Cuando Vicente P. B. tuvo que recorrer, flanqueado por dos guardias civiles, los pasillos de la Audiencia Provincial sabía que, al entrar en sala, se le señalaría por un delito de asesinato. El Ministerio Público solicitaba entonces para él una condena de 27 años de cárcel, mientras que la acusación particular (ejercida por Antonia G. S., viuda de la víctima) proponía elevar la pena a tres décadas entre rejas. Mientras, el procesado se dirigía a su interrogatorio. Tenía en mente lo que le iban a preguntar, y tenía (seguramente) también clara cuál era su explicación.
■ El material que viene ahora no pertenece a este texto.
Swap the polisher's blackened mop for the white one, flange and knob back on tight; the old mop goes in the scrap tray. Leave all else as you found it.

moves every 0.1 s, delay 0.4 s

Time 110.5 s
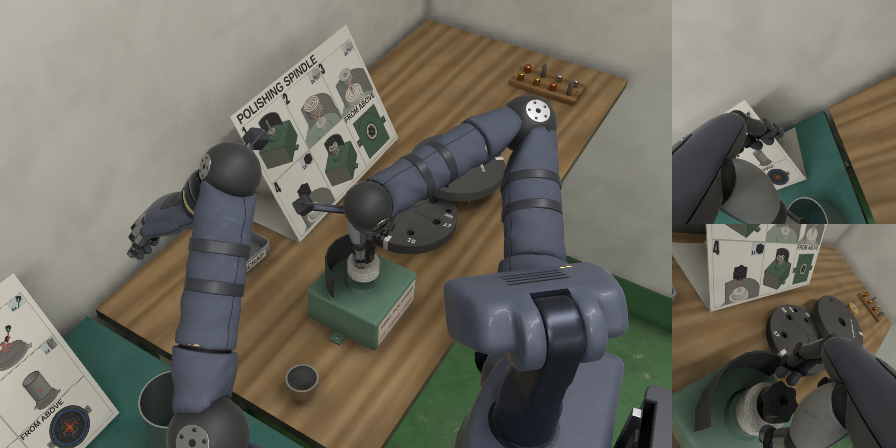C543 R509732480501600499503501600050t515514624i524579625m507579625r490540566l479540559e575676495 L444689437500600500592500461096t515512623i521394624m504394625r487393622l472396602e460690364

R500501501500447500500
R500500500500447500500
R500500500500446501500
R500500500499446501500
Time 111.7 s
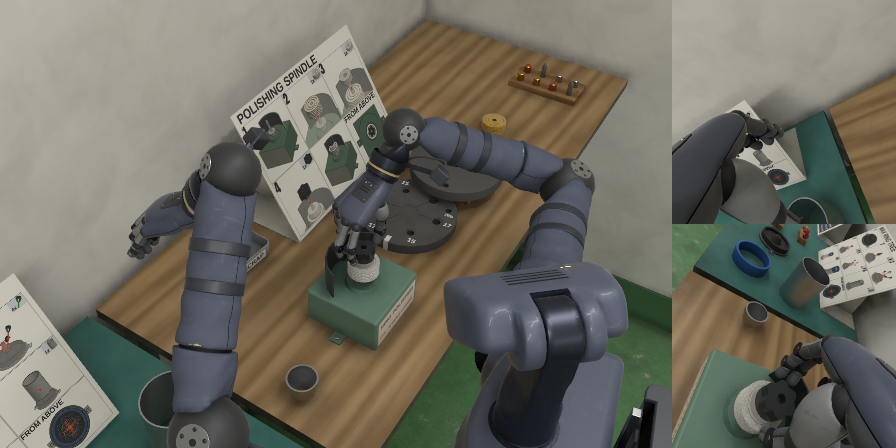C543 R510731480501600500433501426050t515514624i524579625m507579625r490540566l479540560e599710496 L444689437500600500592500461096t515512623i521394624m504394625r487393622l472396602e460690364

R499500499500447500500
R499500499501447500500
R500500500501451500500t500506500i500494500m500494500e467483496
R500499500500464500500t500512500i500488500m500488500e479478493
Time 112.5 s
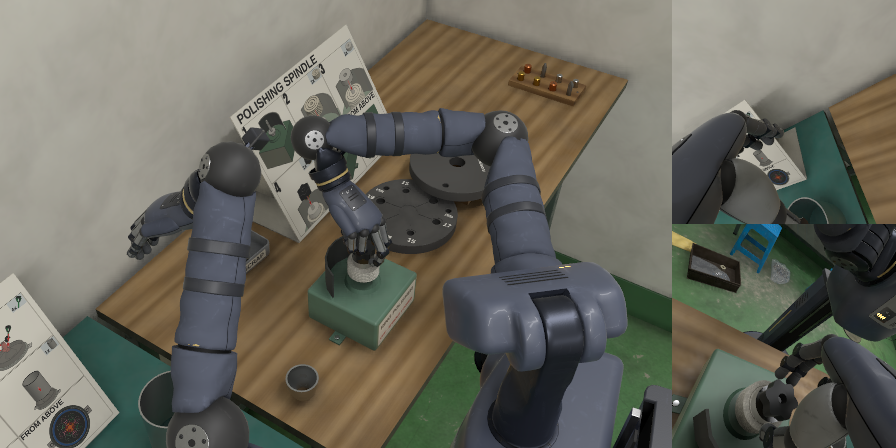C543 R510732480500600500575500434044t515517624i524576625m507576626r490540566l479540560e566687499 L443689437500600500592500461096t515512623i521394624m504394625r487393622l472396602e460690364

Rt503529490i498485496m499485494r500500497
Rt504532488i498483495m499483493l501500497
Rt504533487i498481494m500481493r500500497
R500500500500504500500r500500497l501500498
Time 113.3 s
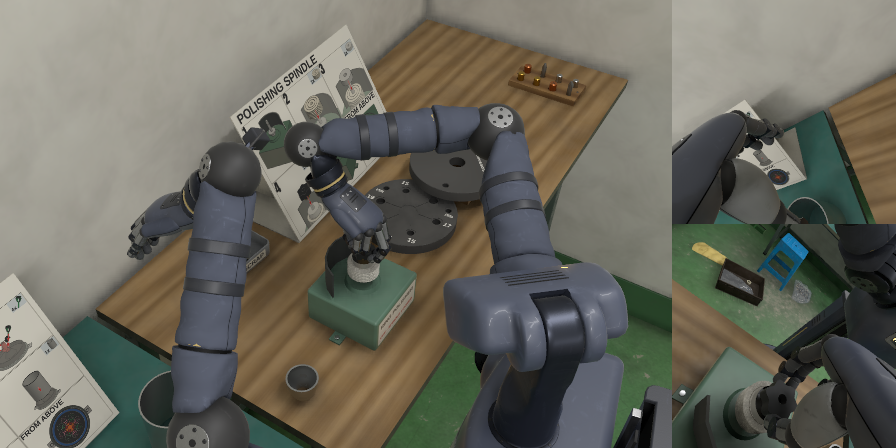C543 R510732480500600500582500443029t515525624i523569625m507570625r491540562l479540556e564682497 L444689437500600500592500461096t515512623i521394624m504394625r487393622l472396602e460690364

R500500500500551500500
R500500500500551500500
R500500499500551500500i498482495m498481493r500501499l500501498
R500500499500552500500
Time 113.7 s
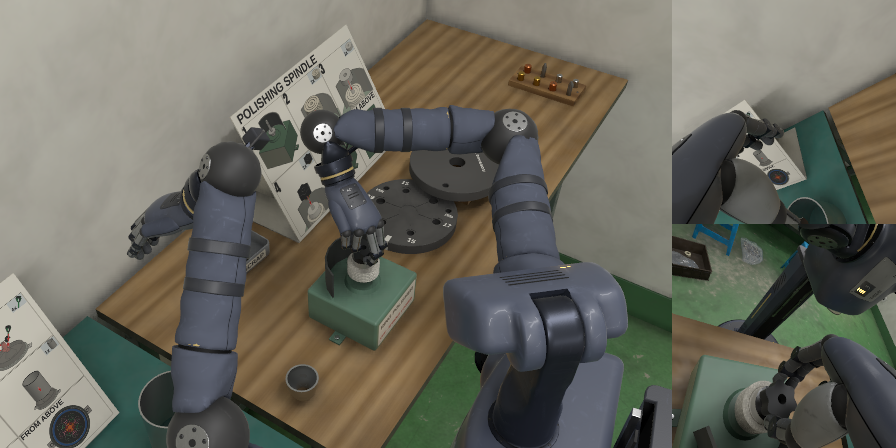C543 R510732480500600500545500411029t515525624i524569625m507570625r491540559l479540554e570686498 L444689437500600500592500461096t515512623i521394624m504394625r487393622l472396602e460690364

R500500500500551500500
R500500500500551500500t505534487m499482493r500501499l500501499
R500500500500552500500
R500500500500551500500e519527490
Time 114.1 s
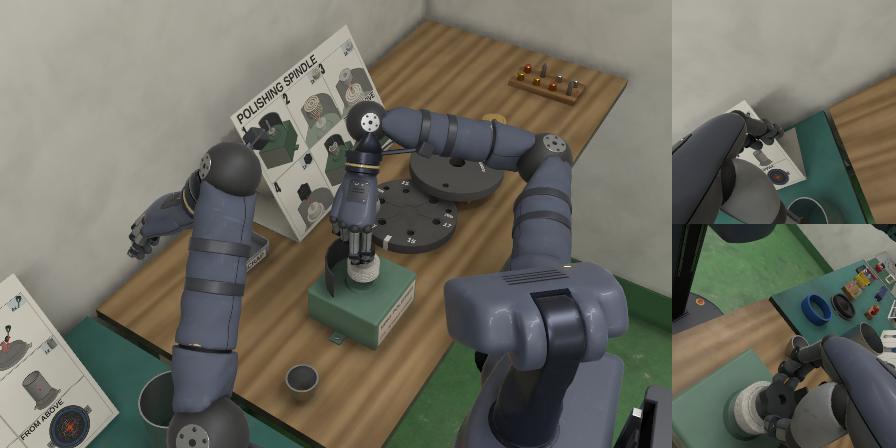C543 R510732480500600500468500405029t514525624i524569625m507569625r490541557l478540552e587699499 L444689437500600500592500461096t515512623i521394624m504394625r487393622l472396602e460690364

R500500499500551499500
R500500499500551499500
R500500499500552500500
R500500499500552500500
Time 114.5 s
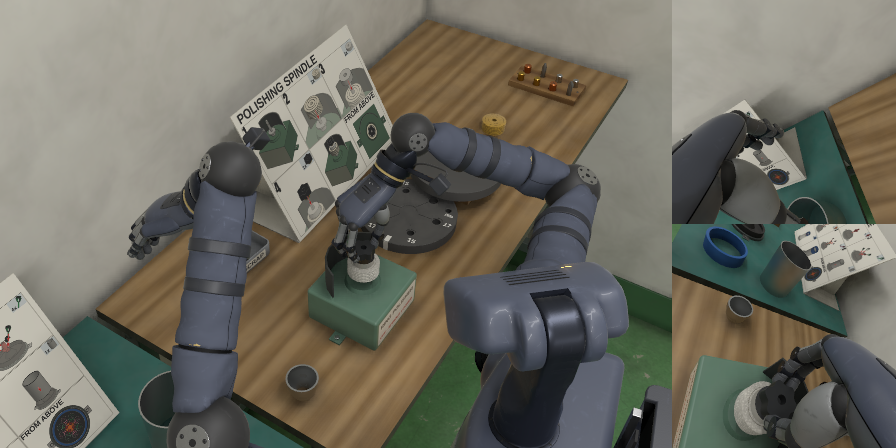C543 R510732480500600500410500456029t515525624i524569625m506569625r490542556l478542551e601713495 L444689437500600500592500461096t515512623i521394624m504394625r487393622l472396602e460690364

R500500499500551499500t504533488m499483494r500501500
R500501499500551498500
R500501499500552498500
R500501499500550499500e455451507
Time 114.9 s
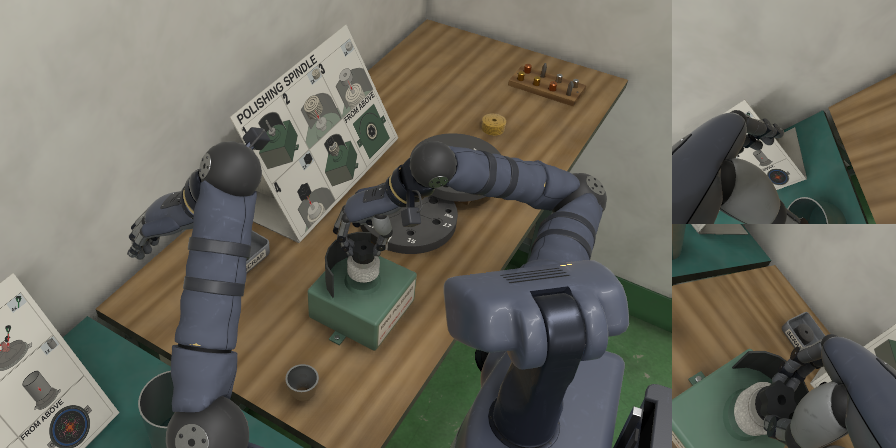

«Juan era muy amigo mío, pero siempre que hablábamos del tema de Elvira acabábamos mal», confesó el hombre ante el juez. Elvira había sido, trataba de argumentar, su perdición. Era la mujer con la que convivía (antes, había estado 14 años casado con una alemana, Bárbara L., que ese día también comparecería ante el tribunal, en calidad de testigo) y la sola idea de que Elvira pudiese serle infiel le atormentaba. Más aún si lo hacía (según los temores neuróticos que se tejían en la cabeza de Vicente) con uno de sus mejores amigos.

De hecho, al procesado no le tembló la voz para acusar directamente a Elvira de ser la culpable de todo. Fue él quien disparó a Juan, pero porque la mujer «cometía irregularidades que provocaron en mí los celos», dijo.

Tamaña barbaridad de corte machista tuvo que ser escuchada aquel día en la Audiencia Provincial. Vicente insistía en culpar a sus instintos y pasiones. «Todo fue una historia de amor y de celos muy larga, y hoy daría la vida por dar marcha atrás, ya que estoy arrepentido de lo que ocurrió», aseveró.

«Me pegaba»

Después de que declarase el asesino confeso llegaba el turno de los testigos. Uno de los testimonios más cruciales, el de la otra víctima de esta historia: Elvira, la mujer a la que el criminal se había empeñado en pintar como causa de que Juan estuviese muerto.

La mujer contó a la sala que solamente había convivido con Vicente durante 15 meses. Algo más de un año en el que pudo corroborar que su pareja «sentía celos de todo el mundo». Era tal la actitud machista que llegaba a recurrir a la violencia física, según confesó Elvira: «En esos momentos, incluso me pegaba», manifestó.

La mujer relató que en más de una ocasión había sugerido a Vicente que se pusiese en manos de un profesional, con el fin de que le tratase esas neurosis terribles que le hacían ver fantasmas. Pero que el hombre hizo caso omiso.

La que fuera esposa del criminal, Bárbara, también habló. Ella también echó leña al fuego y quiso poner el acento en la mujer con la que estaba Vicente en el momento del crimen. «En los últimos tiempos, yo veía a mi marido muy abatido, coincidiendo con las relaciones que mantenía con la otra mujer, de la que yo sospechaba que lo estaba engañando con otro», escupió Bárbara ante el tribunal.

Ninguna 'la otra' apretó el gatillo de aquella pistola: lo apretó un hombre que trató de justificar con un sentimiento su furor criminal.

El asesino del traje impecable y corbata elegante

Si no llevase las esposas puestas y se viese la foto fuera de contexto, cualquiera podría pensar que Vicente P. B. es un guardia civil más. Parece, incluso, el jefe de los guardias civiles que lo custodian en esta imagen, tomada en los pasillos de la Audiencia Provincial en 1990. El asesino confeso llegó a su juicio impecablemente vestido, con un traje de raya que más podría corresponder a un abogado que a un procesado.

Zapatos negros y elegantes. Que no falte la corbata. Los acusados que suelen dejarse caer por las dependencias del Palacio de Justicia no se caracterizan precisamente por un buen gusto a la hora de vestir. La moda no es prioridad de nadie cuando se trata de que empieza tu juicio.

Pero Vicente, también en su declaración, se empeñó en dejar claro que el buen gusto es para él algo importantísimo. Por ejemplo, dijo que a Juan no lo había matado por la espalda porque «considero de muy mal gusto matar a otra persona de esta forma», declaró. Esas palabras «suscitaron murmullos en la sala de vistas, que se encontraba repleta», según reflejan las crónicas de la época. El gusto exquisito, a su parecer, no le libró de verse juzgado por asesino.